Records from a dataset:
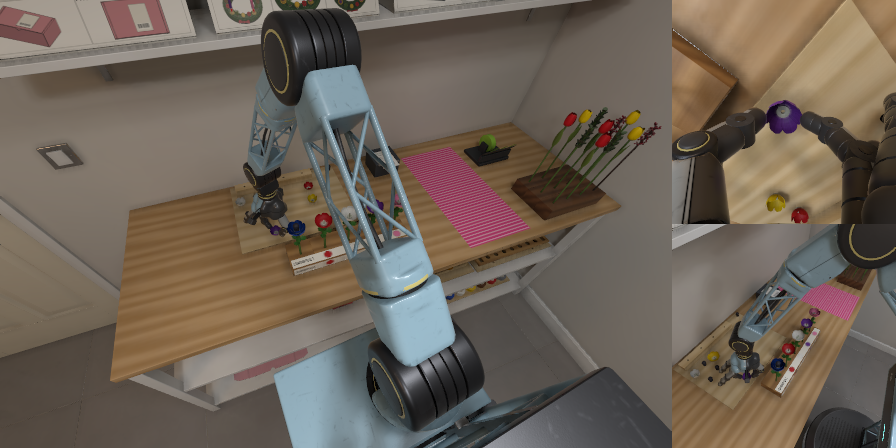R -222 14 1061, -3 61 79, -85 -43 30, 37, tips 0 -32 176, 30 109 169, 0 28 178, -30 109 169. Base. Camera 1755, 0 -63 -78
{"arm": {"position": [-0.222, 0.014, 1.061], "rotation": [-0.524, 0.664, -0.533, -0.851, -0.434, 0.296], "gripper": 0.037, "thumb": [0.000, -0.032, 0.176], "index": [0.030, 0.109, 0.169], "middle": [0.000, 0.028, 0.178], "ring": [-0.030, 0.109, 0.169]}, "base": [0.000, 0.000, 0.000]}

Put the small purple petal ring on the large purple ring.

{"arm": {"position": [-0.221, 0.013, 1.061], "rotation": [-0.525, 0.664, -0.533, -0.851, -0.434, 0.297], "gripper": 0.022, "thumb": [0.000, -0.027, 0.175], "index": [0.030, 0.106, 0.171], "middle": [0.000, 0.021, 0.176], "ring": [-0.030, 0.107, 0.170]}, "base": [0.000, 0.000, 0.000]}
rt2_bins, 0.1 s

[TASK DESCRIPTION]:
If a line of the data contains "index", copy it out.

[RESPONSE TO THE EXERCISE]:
{"arm": {"position": [-0.222, 0.014, 1.061], "rotation": [-0.524, 0.664, -0.533, -0.851, -0.434, 0.296], "gripper": 0.037, "thumb": [0.000, -0.032, 0.176], "index": [0.030, 0.109, 0.169], "middle": [0.000, 0.028, 0.178], "ring": [-0.030, 0.109, 0.169]}, "base": [0.000, 0.000, 0.000]}
{"arm": {"position": [-0.221, 0.013, 1.061], "rotation": [-0.525, 0.664, -0.533, -0.851, -0.434, 0.297], "gripper": 0.022, "thumb": [0.000, -0.027, 0.175], "index": [0.030, 0.106, 0.171], "middle": [0.000, 0.021, 0.176], "ring": [-0.030, 0.107, 0.170]}, "base": [0.000, 0.000, 0.000]}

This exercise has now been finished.